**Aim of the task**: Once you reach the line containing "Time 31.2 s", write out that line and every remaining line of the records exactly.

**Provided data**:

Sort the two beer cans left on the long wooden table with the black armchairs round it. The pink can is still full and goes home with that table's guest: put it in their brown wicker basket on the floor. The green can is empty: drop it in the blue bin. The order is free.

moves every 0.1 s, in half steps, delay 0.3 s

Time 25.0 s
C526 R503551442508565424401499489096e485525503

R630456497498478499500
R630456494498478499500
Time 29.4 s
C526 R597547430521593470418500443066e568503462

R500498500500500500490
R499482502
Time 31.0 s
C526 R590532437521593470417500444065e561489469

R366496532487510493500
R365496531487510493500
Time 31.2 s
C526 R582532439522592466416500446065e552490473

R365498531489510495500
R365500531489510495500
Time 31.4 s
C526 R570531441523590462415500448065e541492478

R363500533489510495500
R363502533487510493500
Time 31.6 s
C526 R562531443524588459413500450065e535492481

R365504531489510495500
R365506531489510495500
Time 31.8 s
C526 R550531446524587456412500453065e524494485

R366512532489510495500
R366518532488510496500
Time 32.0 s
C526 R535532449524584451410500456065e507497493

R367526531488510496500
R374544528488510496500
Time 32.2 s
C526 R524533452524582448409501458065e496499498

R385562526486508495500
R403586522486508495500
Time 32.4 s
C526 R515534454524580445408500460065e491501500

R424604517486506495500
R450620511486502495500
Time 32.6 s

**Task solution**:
Time 31.2 s
C526 R582532439522592466416500446065e552490473

R365498531489510495500
R365500531489510495500
Time 31.4 s
C526 R570531441523590462415500448065e541492478

R363500533489510495500
R363502533487510493500
Time 31.6 s
C526 R562531443524588459413500450065e535492481

R365504531489510495500
R365506531489510495500
Time 31.8 s
C526 R550531446524587456412500453065e524494485

R366512532489510495500
R366518532488510496500
Time 32.0 s
C526 R535532449524584451410500456065e507497493

R367526531488510496500
R374544528488510496500
Time 32.2 s
C526 R524533452524582448409501458065e496499498

R385562526486508495500
R403586522486508495500
Time 32.4 s
C526 R515534454524580445408500460065e491501500

R424604517486506495500
R450620511486502495500
Time 32.6 s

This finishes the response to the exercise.